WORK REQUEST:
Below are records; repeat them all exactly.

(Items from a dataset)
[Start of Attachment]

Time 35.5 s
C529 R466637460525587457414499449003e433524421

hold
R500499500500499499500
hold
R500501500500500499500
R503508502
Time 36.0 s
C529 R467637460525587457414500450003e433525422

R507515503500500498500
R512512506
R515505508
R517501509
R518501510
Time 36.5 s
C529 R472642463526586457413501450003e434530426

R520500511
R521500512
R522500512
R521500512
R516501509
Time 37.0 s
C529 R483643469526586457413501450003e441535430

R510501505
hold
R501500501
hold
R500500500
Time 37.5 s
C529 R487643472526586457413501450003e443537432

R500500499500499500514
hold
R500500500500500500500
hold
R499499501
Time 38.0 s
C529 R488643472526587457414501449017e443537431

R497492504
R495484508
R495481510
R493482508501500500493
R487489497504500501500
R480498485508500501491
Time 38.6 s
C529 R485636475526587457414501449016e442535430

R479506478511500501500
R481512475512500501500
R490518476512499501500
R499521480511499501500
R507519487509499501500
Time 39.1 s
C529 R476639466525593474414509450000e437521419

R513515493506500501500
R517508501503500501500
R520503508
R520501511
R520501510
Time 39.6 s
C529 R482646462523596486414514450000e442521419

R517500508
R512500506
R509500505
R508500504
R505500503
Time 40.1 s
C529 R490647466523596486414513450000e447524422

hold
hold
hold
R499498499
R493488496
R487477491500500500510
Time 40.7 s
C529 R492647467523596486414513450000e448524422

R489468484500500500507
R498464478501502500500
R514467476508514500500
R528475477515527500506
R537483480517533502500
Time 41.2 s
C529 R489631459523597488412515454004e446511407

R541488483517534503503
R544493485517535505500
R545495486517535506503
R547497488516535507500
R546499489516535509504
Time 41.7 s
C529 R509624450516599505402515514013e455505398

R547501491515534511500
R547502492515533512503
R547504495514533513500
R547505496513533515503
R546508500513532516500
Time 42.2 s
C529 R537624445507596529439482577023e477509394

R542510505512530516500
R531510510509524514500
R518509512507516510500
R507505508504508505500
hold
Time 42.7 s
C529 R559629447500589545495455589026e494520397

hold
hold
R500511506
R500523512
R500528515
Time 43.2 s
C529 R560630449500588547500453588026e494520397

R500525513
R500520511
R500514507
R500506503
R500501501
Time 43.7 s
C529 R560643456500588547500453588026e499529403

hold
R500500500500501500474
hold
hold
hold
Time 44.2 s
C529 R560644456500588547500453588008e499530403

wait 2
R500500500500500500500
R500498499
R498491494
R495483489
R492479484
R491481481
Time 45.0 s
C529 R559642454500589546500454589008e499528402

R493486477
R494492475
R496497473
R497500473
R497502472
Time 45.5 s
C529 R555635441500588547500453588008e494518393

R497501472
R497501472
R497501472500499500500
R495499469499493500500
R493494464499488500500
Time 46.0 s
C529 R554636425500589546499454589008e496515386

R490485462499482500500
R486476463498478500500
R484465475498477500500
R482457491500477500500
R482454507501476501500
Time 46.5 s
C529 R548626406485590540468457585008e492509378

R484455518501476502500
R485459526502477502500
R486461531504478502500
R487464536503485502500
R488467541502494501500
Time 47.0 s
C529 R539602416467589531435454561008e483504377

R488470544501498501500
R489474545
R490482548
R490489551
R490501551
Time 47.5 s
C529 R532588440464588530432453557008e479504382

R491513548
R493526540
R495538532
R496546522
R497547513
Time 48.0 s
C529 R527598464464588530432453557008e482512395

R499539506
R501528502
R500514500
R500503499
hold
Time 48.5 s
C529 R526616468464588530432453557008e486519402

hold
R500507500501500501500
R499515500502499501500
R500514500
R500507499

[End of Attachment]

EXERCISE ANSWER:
Time 35.5 s
C529 R466637460525587457414499449003e433524421

hold
R500499500500499499500
hold
R500501500500500499500
R503508502
Time 36.0 s
C529 R467637460525587457414500450003e433525422

R507515503500500498500
R512512506
R515505508
R517501509
R518501510
Time 36.5 s
C529 R472642463526586457413501450003e434530426

R520500511
R521500512
R522500512
R521500512
R516501509
Time 37.0 s
C529 R483643469526586457413501450003e441535430

R510501505
hold
R501500501
hold
R500500500
Time 37.5 s
C529 R487643472526586457413501450003e443537432

R500500499500499500514
hold
R500500500500500500500
hold
R499499501
Time 38.0 s
C529 R488643472526587457414501449017e443537431

R497492504
R495484508
R495481510
R493482508501500500493
R487489497504500501500
R480498485508500501491
Time 38.6 s
C529 R485636475526587457414501449016e442535430

R479506478511500501500
R481512475512500501500
R490518476512499501500
R499521480511499501500
R507519487509499501500
Time 39.1 s
C529 R476639466525593474414509450000e437521419

R513515493506500501500
R517508501503500501500
R520503508
R520501511
R520501510
Time 39.6 s
C529 R482646462523596486414514450000e442521419

R517500508
R512500506
R509500505
R508500504
R505500503
Time 40.1 s
C529 R490647466523596486414513450000e447524422

hold
hold
hold
R499498499
R493488496
R487477491500500500510
Time 40.7 s
C529 R492647467523596486414513450000e448524422

R489468484500500500507
R498464478501502500500
R514467476508514500500
R528475477515527500506
R537483480517533502500
Time 41.2 s
C529 R489631459523597488412515454004e446511407

R541488483517534503503
R544493485517535505500
R545495486517535506503
R547497488516535507500
R546499489516535509504
Time 41.7 s
C529 R509624450516599505402515514013e455505398

R547501491515534511500
R547502492515533512503
R547504495514533513500
R547505496513533515503
R546508500513532516500
Time 42.2 s
C529 R537624445507596529439482577023e477509394

R542510505512530516500
R531510510509524514500
R518509512507516510500
R507505508504508505500
hold
Time 42.7 s
C529 R559629447500589545495455589026e494520397

hold
hold
R500511506
R500523512
R500528515
Time 43.2 s
C529 R560630449500588547500453588026e494520397

R500525513
R500520511
R500514507
R500506503
R500501501
Time 43.7 s
C529 R560643456500588547500453588026e499529403

hold
R500500500500501500474
hold
hold
hold
Time 44.2 s
C529 R560644456500588547500453588008e499530403

wait 2
R500500500500500500500
R500498499
R498491494
R495483489
R492479484
R491481481
Time 45.0 s
C529 R559642454500589546500454589008e499528402

R493486477
R494492475
R496497473
R497500473
R497502472
Time 45.5 s
C529 R555635441500588547500453588008e494518393

R497501472
R497501472
R497501472500499500500
R495499469499493500500
R493494464499488500500
Time 46.0 s
C529 R554636425500589546499454589008e496515386

R490485462499482500500
R486476463498478500500
R484465475498477500500
R482457491500477500500
R482454507501476501500
Time 46.5 s
C529 R548626406485590540468457585008e492509378

R484455518501476502500
R485459526502477502500
R486461531504478502500
R487464536503485502500
R488467541502494501500
Time 47.0 s
C529 R539602416467589531435454561008e483504377

R488470544501498501500
R489474545
R490482548
R490489551
R490501551
Time 47.5 s
C529 R532588440464588530432453557008e479504382

R491513548
R493526540
R495538532
R496546522
R497547513
Time 48.0 s
C529 R527598464464588530432453557008e482512395

R499539506
R501528502
R500514500
R500503499
hold
Time 48.5 s
C529 R526616468464588530432453557008e486519402

hold
R500507500501500501500
R499515500502499501500
R500514500
R500507499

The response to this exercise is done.